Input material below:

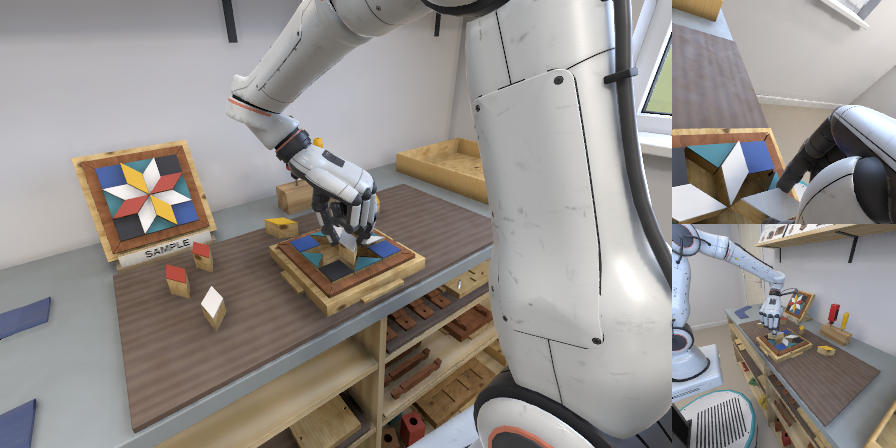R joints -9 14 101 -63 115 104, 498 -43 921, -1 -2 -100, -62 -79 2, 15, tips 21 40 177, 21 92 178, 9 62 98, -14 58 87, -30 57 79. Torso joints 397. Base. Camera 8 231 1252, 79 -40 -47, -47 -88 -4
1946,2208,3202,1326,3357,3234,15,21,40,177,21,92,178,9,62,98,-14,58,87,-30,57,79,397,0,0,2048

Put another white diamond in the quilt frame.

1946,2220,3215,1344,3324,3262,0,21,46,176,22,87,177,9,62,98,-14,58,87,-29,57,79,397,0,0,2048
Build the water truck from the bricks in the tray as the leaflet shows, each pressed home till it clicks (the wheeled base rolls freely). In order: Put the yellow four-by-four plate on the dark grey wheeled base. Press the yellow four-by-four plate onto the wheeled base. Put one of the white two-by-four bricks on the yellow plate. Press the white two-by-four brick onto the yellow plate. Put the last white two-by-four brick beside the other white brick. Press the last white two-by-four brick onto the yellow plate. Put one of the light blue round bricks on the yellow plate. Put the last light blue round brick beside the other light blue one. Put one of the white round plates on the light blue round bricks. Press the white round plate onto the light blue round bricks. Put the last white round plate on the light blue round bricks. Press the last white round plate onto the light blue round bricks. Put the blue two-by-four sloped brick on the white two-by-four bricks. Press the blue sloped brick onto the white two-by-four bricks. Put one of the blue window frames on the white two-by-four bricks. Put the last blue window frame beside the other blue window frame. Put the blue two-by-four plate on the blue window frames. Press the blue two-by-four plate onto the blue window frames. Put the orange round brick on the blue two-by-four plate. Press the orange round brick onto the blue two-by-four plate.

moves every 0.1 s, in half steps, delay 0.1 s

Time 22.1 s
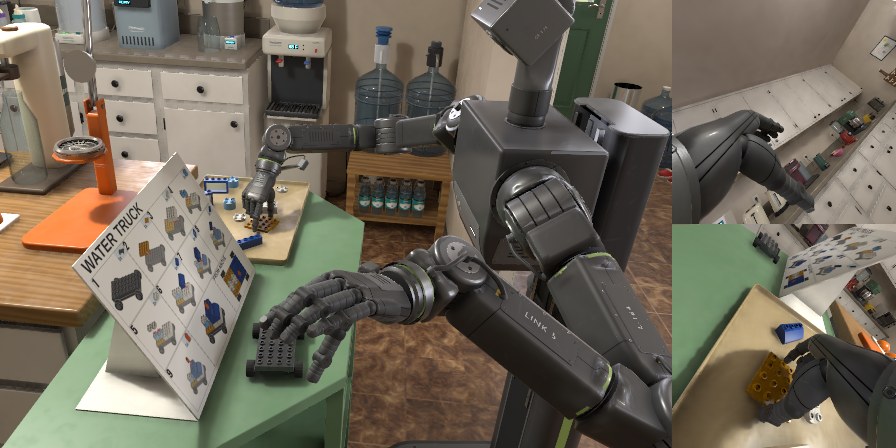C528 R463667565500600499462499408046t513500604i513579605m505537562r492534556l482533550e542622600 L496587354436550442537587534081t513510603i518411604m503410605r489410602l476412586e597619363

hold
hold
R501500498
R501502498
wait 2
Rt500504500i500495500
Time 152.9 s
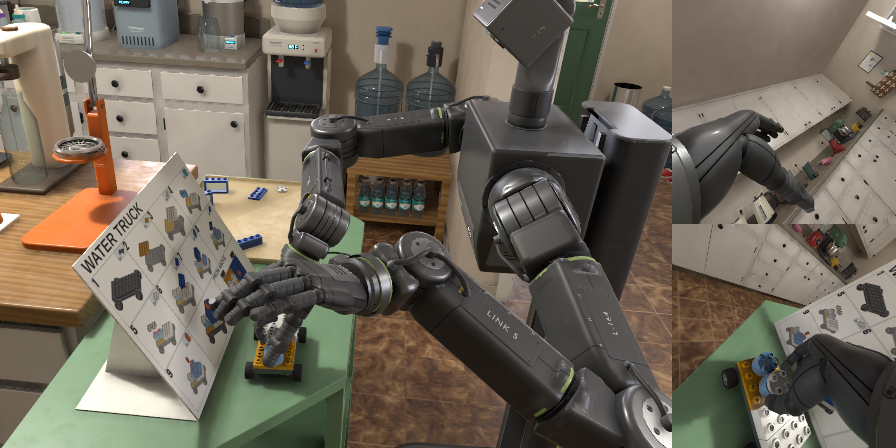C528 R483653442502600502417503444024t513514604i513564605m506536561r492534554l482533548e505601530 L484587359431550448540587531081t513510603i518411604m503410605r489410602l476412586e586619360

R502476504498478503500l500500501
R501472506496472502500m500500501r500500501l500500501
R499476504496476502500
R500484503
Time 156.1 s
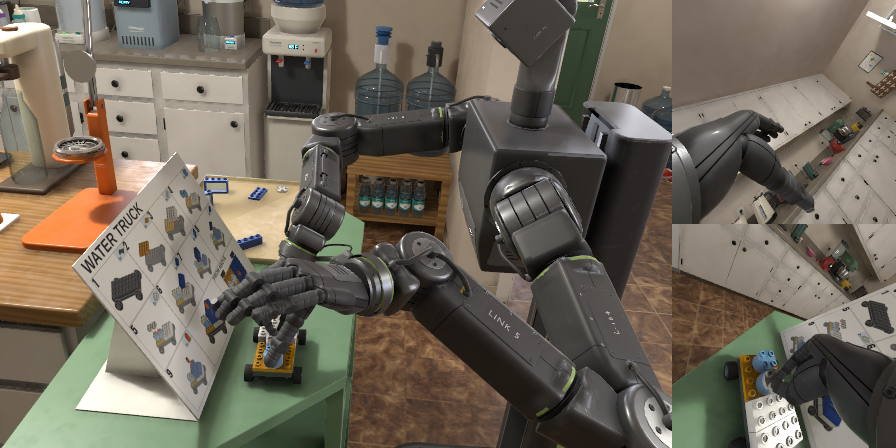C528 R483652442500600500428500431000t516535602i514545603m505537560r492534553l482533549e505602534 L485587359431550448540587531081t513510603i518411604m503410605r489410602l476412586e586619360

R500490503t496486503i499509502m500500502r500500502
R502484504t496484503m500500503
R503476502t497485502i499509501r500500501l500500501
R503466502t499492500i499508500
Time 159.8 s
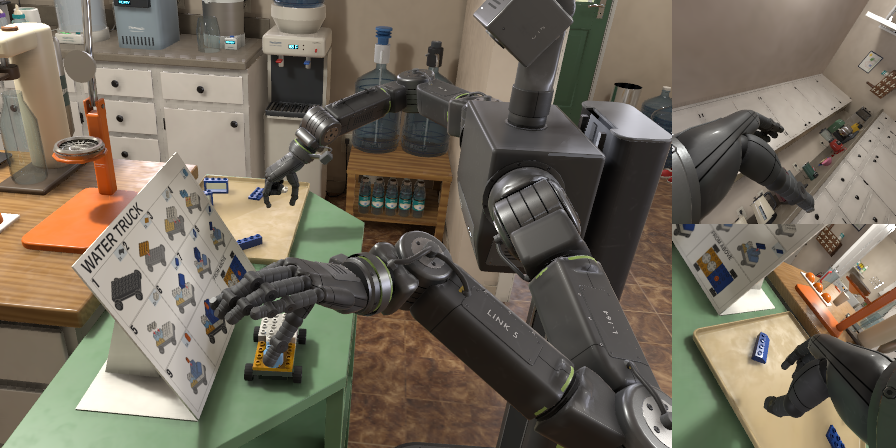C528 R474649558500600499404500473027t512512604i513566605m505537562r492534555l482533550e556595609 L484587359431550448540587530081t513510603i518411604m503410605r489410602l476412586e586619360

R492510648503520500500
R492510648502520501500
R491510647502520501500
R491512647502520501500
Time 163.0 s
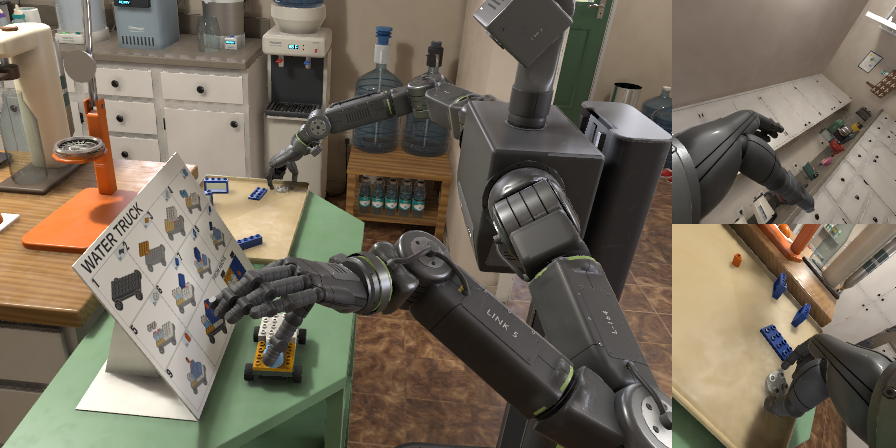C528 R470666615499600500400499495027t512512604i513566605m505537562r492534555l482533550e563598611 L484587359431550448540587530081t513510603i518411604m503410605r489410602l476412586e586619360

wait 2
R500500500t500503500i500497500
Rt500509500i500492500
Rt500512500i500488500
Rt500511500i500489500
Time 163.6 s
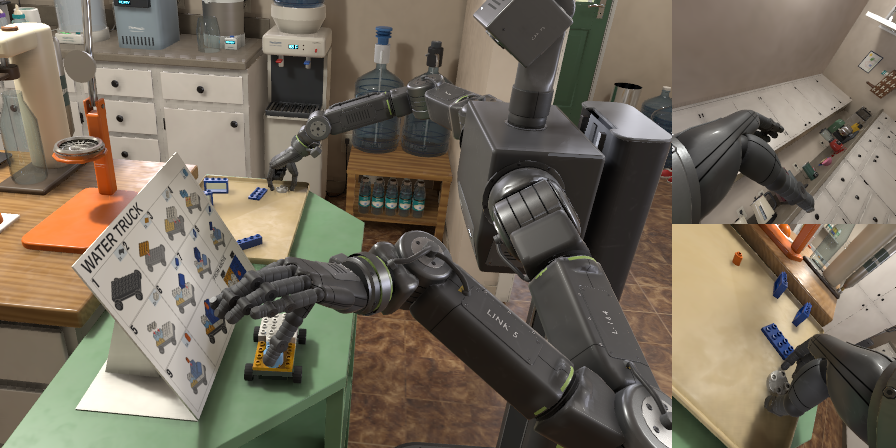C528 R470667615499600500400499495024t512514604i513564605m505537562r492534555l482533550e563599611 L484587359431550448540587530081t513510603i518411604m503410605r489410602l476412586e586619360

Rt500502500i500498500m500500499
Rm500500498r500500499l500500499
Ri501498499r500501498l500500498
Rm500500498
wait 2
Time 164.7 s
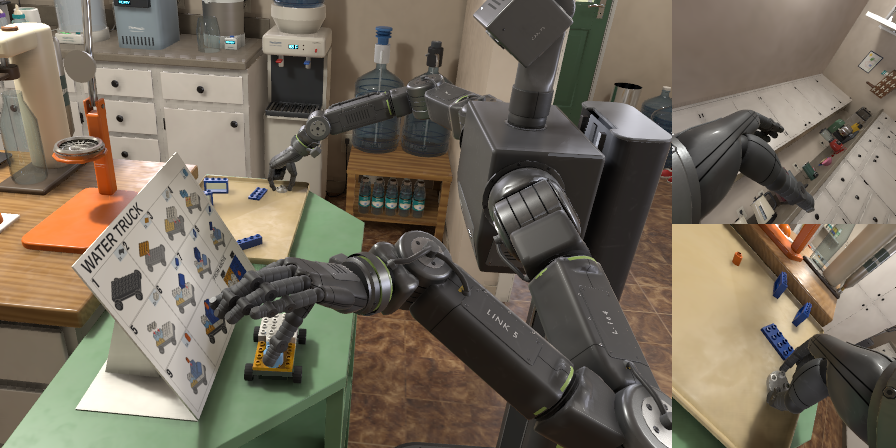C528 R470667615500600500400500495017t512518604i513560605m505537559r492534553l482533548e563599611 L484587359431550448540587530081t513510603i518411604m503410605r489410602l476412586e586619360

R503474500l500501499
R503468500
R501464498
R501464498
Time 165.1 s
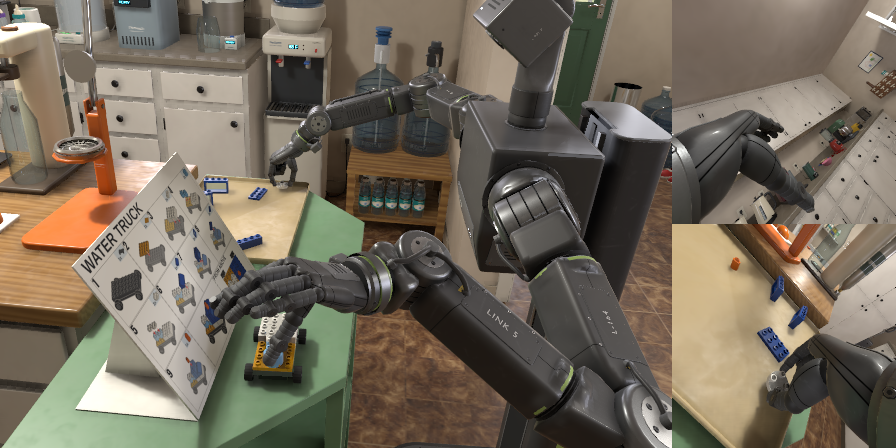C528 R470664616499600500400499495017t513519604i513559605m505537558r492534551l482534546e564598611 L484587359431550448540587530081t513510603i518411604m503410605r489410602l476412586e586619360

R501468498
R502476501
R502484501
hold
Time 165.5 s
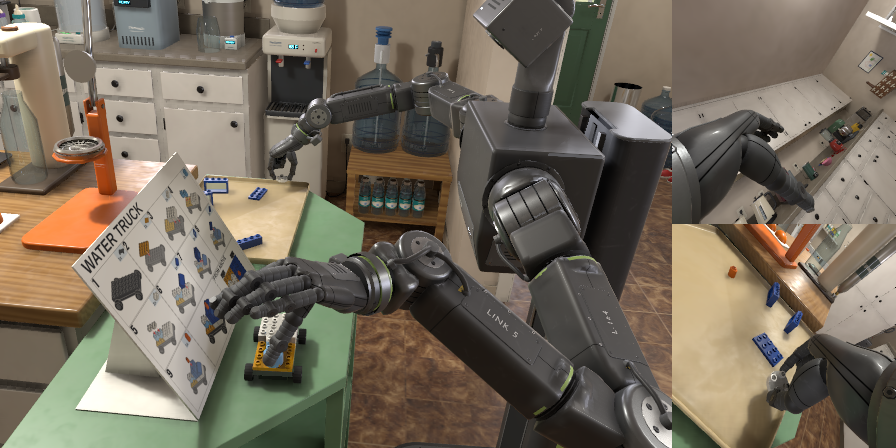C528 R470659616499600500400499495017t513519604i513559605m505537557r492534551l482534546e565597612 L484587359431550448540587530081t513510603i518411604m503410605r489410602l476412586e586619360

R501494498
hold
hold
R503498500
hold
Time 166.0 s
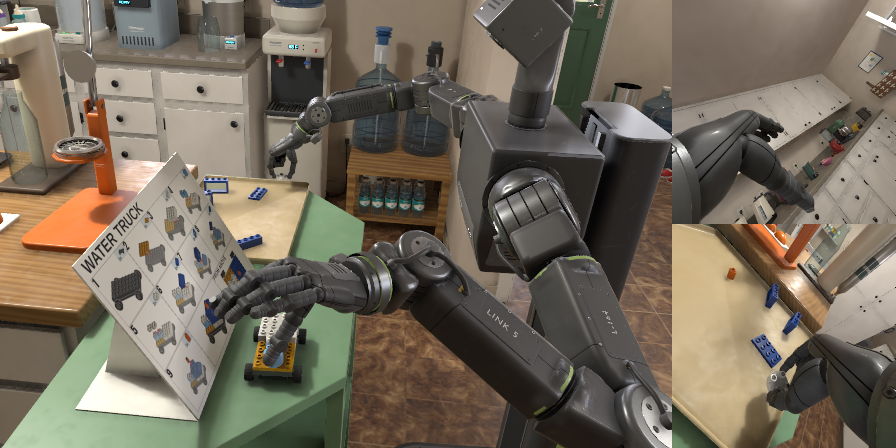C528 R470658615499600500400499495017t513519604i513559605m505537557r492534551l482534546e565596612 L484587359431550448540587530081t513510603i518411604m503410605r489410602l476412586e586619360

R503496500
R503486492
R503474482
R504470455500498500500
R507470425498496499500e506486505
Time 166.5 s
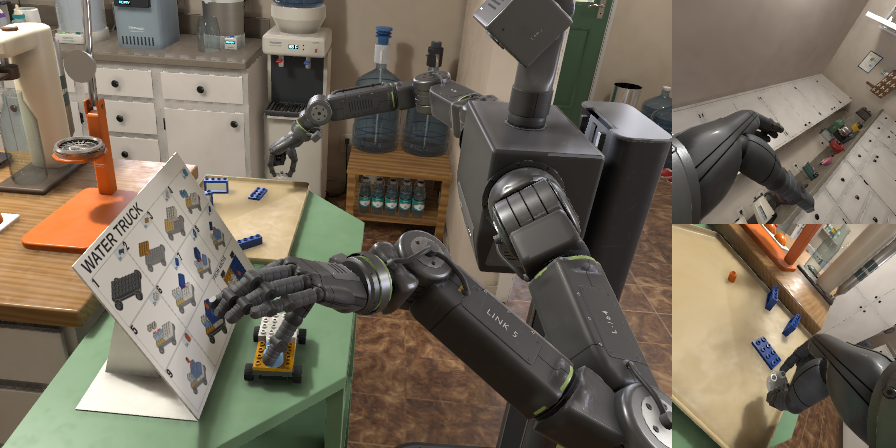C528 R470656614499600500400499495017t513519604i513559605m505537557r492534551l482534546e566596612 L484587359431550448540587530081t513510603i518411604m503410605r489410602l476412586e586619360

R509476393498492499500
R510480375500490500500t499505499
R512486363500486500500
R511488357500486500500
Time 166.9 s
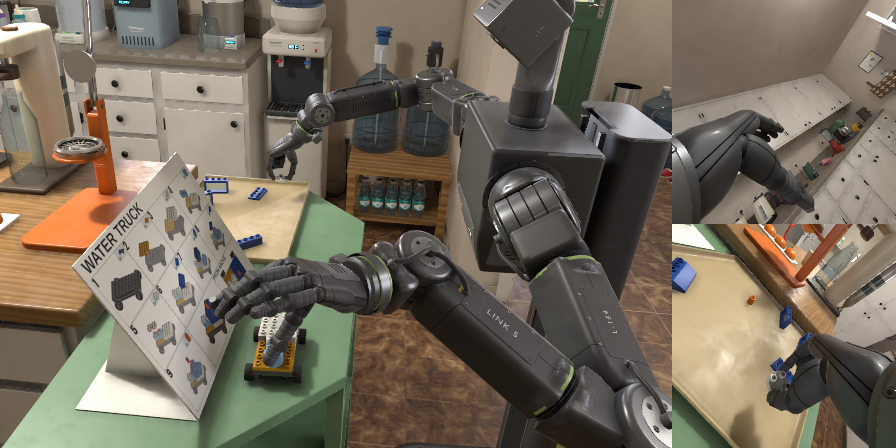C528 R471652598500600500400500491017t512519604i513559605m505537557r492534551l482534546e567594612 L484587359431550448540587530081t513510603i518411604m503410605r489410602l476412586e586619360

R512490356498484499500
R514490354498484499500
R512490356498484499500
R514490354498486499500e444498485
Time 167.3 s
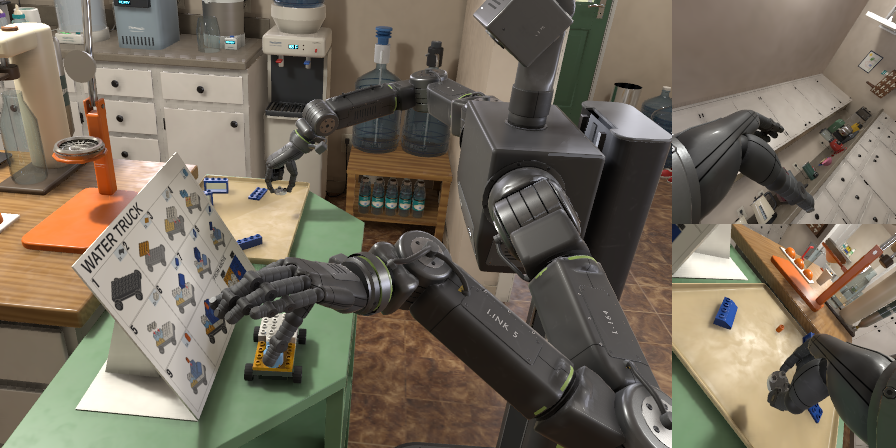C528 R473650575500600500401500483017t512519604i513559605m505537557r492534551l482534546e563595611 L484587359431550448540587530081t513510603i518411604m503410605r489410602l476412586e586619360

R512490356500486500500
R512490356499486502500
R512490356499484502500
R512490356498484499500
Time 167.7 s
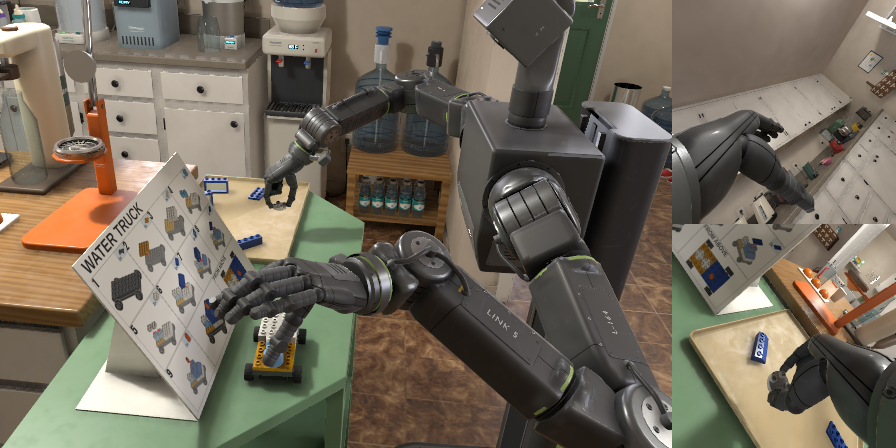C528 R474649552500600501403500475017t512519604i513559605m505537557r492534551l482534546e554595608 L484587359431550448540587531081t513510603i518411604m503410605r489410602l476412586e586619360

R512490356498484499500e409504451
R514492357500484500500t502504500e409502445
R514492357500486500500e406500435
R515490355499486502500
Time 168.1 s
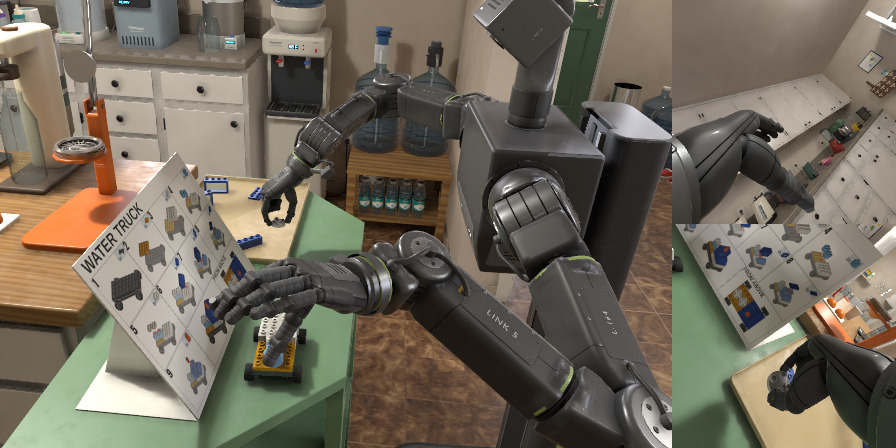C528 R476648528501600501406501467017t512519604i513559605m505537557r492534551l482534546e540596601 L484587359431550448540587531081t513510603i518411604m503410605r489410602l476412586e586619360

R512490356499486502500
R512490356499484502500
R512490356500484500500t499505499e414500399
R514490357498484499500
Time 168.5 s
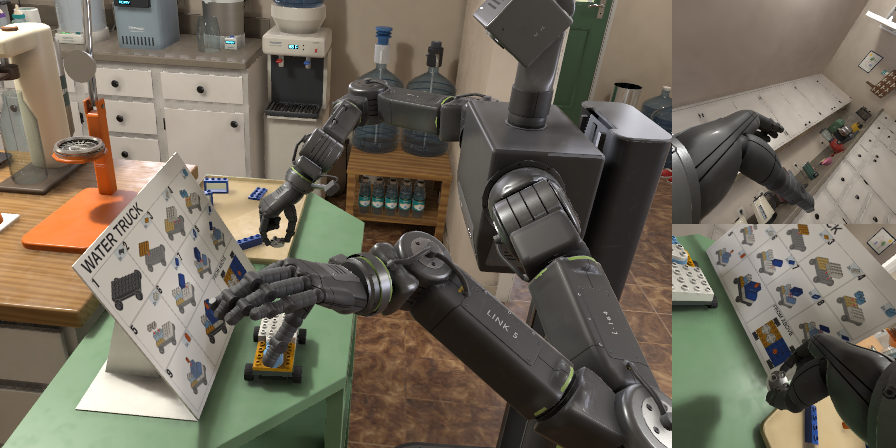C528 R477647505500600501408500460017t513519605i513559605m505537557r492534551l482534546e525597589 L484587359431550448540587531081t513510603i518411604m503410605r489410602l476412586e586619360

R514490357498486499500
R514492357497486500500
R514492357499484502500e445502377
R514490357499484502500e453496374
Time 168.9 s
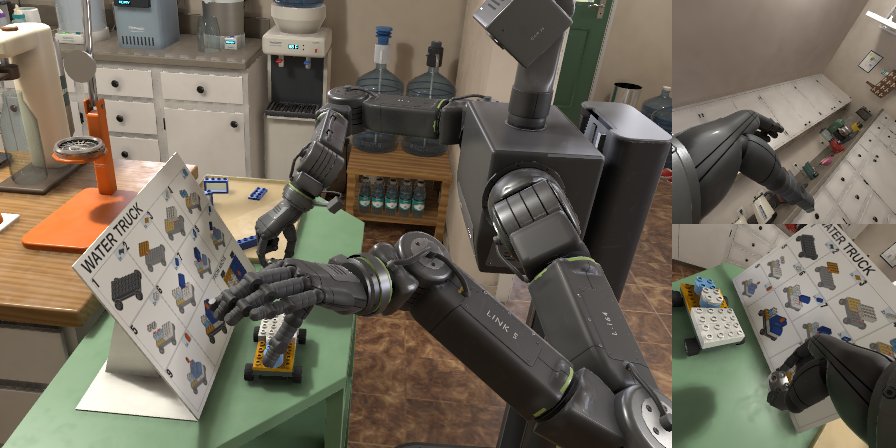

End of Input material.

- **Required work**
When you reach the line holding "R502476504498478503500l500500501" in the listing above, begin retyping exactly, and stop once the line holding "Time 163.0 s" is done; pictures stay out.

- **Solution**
R502476504498478503500l500500501
R501472506496472502500m500500501r500500501l500500501
R499476504496476502500
R500484503
Time 156.1 s
C528 R483652442500600500428500431000t516535602i514545603m505537560r492534553l482533549e505602534 L485587359431550448540587531081t513510603i518411604m503410605r489410602l476412586e586619360

R500490503t496486503i499509502m500500502r500500502
R502484504t496484503m500500503
R503476502t497485502i499509501r500500501l500500501
R503466502t499492500i499508500
Time 159.8 s
C528 R474649558500600499404500473027t512512604i513566605m505537562r492534555l482533550e556595609 L484587359431550448540587530081t513510603i518411604m503410605r489410602l476412586e586619360

R492510648503520500500
R492510648502520501500
R491510647502520501500
R491512647502520501500
Time 163.0 s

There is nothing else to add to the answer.